Die Relation andererseits als das Verhältnis des Wirkenden zum Leidenden bedeutet ein Verhältnis des Vermögens zu wirken und des Vermögens zu leiden und der Betätigung dieser Vermögen. Das Verhältnis des Wärme Spendenden zu dem für die Wärme Empfänglichen ist solch ein Verhältnis des Vermögens, das Verhältnis des Erwärmenden aber zum Erwärmten, des Trennenden zum Getrennten ein Verhältnis der Betätigung des Vermögens. Zahlenverhältnisse dagegen lassen diese Bedeutung der Betätigung eines Vermögens nicht oder doch nur in der an anderer Stelle dargelegten Weise zu; von Betätigung im Sinne der Bewegung kann hier nicht die Rede sein. Das Verhältnis im Sinne des Vermögens verbindet sich mitunter auch mit einem Zeitverhältnis, z.B. als Verhältnis dessen, was hervorgebracht hat zu[307] dem was hervorgebracht worden ist, und dessen was hervorbringen wird zu dem was hervorgebracht werden wird. In diesem Sinne spricht man von Vater und Sohn; das eine ist dann das was die Wirkung geübt, das andere das was die Wirkung erfahren hat. Es gibt ferner Relationen, die auf der Privation des Vermögens beruhen; so bei dem was des Vermögens entbehrt und was auch danach benannt wird, z.B. das Unsichtbare.

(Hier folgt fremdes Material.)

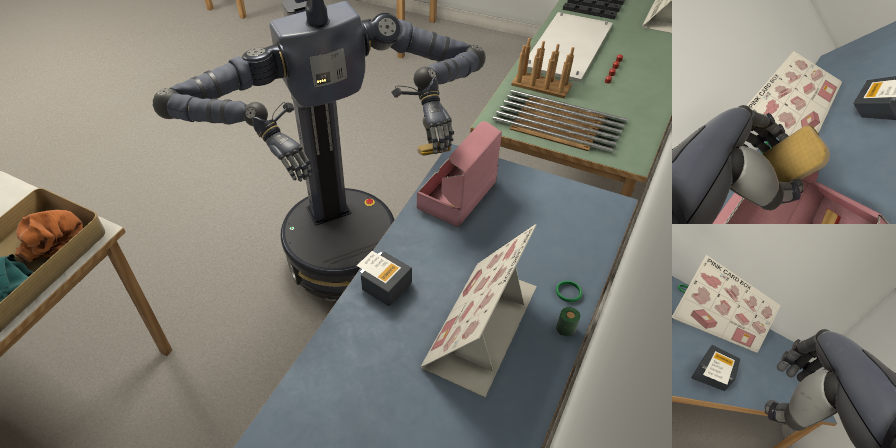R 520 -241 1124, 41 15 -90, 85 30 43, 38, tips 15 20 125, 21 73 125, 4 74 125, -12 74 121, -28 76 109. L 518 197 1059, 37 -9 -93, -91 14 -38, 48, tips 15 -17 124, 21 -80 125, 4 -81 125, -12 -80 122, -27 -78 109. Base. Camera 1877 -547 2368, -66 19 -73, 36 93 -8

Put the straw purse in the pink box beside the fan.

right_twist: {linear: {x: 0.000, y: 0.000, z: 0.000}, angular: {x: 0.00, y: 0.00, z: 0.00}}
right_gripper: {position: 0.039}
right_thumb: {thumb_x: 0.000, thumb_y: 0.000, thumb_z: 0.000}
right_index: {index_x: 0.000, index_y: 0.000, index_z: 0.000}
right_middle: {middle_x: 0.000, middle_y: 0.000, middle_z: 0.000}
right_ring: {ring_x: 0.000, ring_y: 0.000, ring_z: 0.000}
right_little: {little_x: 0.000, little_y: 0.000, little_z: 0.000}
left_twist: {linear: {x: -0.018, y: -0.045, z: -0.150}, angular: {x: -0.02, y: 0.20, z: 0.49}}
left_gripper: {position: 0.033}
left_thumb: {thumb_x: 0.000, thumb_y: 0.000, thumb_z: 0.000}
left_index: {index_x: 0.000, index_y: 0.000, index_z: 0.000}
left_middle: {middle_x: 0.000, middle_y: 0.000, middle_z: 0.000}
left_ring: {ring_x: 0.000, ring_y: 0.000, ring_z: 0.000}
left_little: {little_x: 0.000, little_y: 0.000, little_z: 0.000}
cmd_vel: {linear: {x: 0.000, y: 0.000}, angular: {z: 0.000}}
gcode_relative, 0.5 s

Wo von Relation im Sinne der Zahl und des Vermögens gesprochen wird, da steht etwas in Relation immer dadurch, daß es schon seinem Wesen nach als in Beziehung zu etwas anderem stehend gedacht wird, und nicht dadurch, daß noch erst etwas anderes in Beziehung dazu träte. Dagegen was meßbar, was erkennbar, was denkbar heißt, das heißt etwas Relatives dadurch, daß ein anderes zu ihm in Beziehung gesetzt wird. Denn wenn man etwas denkbar nennt, so meint man damit, daß eine Denktätigkeit sich darauf bezieht; dagegen steht die Denktätigkeit nicht in Relation zu dem Objekt, das sie im Denken erfaßt; denn das hieße nur dasselbe zweimal sagen. Ebenso bedeutet das Sehen das Sehen eines Gegenstandes, nicht das Sehen eines Gesehenen überhaupt, obwohl sich auch dies in Wahrheit sagen ließe, sondern bestimmter bezogen auf eine Farbe oder etwas anderes dergleichen. Sonst würde nur zweimal dasselbe gesagt werden, nämlich daß das Sehen das Sehen dessen wäre, dessen Sehen es ist.

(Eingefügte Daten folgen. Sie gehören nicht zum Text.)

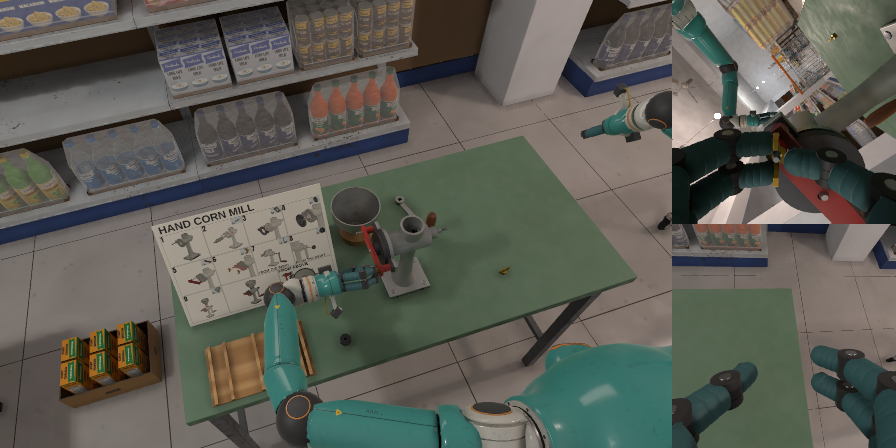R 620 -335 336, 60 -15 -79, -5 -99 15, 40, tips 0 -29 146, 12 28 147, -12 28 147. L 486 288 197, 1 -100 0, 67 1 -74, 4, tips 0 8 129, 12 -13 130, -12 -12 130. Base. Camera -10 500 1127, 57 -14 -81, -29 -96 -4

Was nun als an sich relativ ausgesagt wird, das wird teils in dieser Weise ausgesagt, teils wenn die Gattung, zu der es gehört, ein Relatives ist. So ist die Heilkunde etwas Relatives, weil die Gattung, zu der sie gehört, nämlich die Wissenschaft, für etwas Relatives gilt. Ferner ist etwas an sich relativ, sofern das, dessen Bestimmung es ist, als Relatives gemeint ist. So die Gleichheit, weil das Gleiche, und die Ähnlichkeit, weil das Ähnliche etwas Relatives ist. Anderes ist relativ nur in akzidentiellem Sinne. So ist ein Mensch ein Relatives, weil er akzidentiell das Doppelte von einem anderen und weil doppelt etwas Relatives ist, oder das Weiße ist relativ, falls einem und demselben Gegenstande beides zukommt, doppelt so groß und weiß zu sein.

Quelle:
Aristoteles: Metaphysik. Jena 1907, S. 304-308.